The very common FDA clearance process for medical devices, called “510(k) notice” after the section of the law, is supposed to be a swift path to market, but it’s not always so.

What’s more, although large swaths of the device industry have been exempted from having to file a 510(k) notice before entering the market, those companies that do have to file 510(k)s will often struggle with knowing exactly what’s expected of them.

More than any other product category The Food and Drug Administration regulates—including food, drugs, cosmetics, biological products and animal foods and drugs, among others—the medical device field includes an extraordinary variety of technologies and purposes. Medical devices encompass items as simple as latex gloves, surgical gowns, and tongue depressors, all the way up to sophisticated electronic diagnostic equipment complete with computer software, MRI machines and artificial hearts and limbs. It is difficult, therefore, to come up with a one-size-fits-all regulatory scheme.

Even the 510(k) process, because it applies to such a wide range of devices, is complex. One indication of the complexity is that when FDA wants to spiff it up, it announces, as it did in January, 25 separate steps it will take, and that’s just for starters.
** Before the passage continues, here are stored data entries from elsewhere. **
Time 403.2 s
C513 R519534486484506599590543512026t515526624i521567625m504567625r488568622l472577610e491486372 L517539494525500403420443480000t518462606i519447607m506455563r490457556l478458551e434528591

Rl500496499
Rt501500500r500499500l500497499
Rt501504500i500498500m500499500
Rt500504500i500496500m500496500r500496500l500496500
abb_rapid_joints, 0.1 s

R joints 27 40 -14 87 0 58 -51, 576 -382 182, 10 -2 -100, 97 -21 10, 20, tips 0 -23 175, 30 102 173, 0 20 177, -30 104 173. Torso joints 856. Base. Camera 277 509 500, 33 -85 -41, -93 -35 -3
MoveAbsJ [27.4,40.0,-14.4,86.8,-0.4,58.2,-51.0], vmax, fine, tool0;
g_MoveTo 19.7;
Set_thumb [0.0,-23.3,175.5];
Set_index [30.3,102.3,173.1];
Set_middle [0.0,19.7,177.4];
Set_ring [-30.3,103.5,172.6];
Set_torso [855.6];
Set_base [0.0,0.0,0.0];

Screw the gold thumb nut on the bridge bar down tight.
When a company files a section 510(k) notification to FDA, it is supposed to establish that the new device is “substantially equivalent” to a pre-existing device that is legally on the market, called the “predicate device.” Problem is, it can be difficult to know exactly what else is on the market, and to make judgments about whether your product’s characteristics really are close enough to the other to take advantage of the exemption.